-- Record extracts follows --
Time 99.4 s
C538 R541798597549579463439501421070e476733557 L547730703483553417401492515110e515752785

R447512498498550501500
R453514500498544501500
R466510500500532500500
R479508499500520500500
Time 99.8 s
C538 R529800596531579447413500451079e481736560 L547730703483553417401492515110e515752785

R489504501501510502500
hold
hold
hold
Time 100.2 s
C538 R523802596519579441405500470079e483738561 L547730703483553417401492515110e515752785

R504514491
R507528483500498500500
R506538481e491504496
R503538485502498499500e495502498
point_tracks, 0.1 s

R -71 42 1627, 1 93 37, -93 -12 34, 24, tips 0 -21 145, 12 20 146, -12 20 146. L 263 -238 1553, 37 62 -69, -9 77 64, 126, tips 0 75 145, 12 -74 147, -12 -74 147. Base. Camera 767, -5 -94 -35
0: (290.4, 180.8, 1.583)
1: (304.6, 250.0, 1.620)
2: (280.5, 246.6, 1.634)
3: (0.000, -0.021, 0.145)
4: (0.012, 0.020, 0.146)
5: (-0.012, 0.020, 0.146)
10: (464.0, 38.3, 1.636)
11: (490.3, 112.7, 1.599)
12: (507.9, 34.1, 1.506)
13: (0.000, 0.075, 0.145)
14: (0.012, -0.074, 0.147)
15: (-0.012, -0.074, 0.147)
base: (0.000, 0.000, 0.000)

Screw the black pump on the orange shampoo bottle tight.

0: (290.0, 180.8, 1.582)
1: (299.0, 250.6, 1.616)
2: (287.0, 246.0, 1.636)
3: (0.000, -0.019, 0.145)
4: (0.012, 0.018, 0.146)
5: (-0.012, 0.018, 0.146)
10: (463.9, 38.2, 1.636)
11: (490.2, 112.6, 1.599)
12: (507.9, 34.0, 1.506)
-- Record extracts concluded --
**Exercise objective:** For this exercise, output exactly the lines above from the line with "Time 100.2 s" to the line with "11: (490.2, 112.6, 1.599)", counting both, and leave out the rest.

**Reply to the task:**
Time 100.2 s
C538 R523802596519579441405500470079e483738561 L547730703483553417401492515110e515752785

R504514491
R507528483500498500500
R506538481e491504496
R503538485502498499500e495502498
point_tracks, 0.1 s

R -71 42 1627, 1 93 37, -93 -12 34, 24, tips 0 -21 145, 12 20 146, -12 20 146. L 263 -238 1553, 37 62 -69, -9 77 64, 126, tips 0 75 145, 12 -74 147, -12 -74 147. Base. Camera 767, -5 -94 -35
0: (290.4, 180.8, 1.583)
1: (304.6, 250.0, 1.620)
2: (280.5, 246.6, 1.634)
3: (0.000, -0.021, 0.145)
4: (0.012, 0.020, 0.146)
5: (-0.012, 0.020, 0.146)
10: (464.0, 38.3, 1.636)
11: (490.3, 112.7, 1.599)
12: (507.9, 34.1, 1.506)
13: (0.000, 0.075, 0.145)
14: (0.012, -0.074, 0.147)
15: (-0.012, -0.074, 0.147)
base: (0.000, 0.000, 0.000)

Screw the black pump on the orange shampoo bottle tight.

0: (290.0, 180.8, 1.582)
1: (299.0, 250.6, 1.616)
2: (287.0, 246.0, 1.636)
3: (0.000, -0.019, 0.145)
4: (0.012, 0.018, 0.146)
5: (-0.012, 0.018, 0.146)
10: (463.9, 38.2, 1.636)
11: (490.2, 112.6, 1.599)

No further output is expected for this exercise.